Universities need superfast computer networks now more than ever—to connect to global satellite campuses, to participate in international research, and to build better ties with communities near their campuses by providing broadband access—but a slew of financial and cultural obstacles stand in the way of their development.

That was the message of H. David Lambert, the new president and chief executive of the Internet2 college networking group, at its member meeting today in Atlanta. Mr. Lambert was appointed to the job at Internet2 in July, and he comes to the organization after serving as Georgetown University’s vice president for information services.

He touted the group’s big new project to bring broadband to communities, which received $62.5-million in federal stimulus money, calling it an important political tool to convince lawmakers that universities play a useful role worthy of support. As he put it, the project will start “the process of reconnecting universities to communities.”

“If we can do that, I guarantee it will make a difference when we go fight public funding battles,” he said. “This may be the best thing that’s happened since the Morrill Land-Grant Act,” which established public universities.

He identified many challenges, however, including a need for better cooperation among various national and regional university networking projects. “We have got to get our ecosystem healed,” he said, though he admitted, “I don’t know what all the answers are.”

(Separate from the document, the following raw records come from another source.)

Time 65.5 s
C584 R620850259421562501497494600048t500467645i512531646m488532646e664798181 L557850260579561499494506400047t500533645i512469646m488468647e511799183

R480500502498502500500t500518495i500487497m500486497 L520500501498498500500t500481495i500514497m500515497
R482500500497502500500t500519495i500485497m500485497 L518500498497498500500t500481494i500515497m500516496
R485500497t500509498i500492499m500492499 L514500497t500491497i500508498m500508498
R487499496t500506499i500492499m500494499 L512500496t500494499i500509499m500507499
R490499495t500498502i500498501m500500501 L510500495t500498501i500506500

Globalization of higher education was a major theme of his remarks as well. “Universities are recognizing that they have to compete globally,” he said in his keynote address, which was streamed online, noting that American colleges and universities now collectively have more than 160 campuses overseas. “To do business at a distance means you become very dependent on technology infrastructure,” he said.

He ended his talk by reminded his colleagues that colleges and universities played a key role in building the Internet, and argued that people in academe should remain leaders. “We have to think about how we get back in that leading edge—how we drive the innovation that affects the Internet moving forward rather than being driven by it.”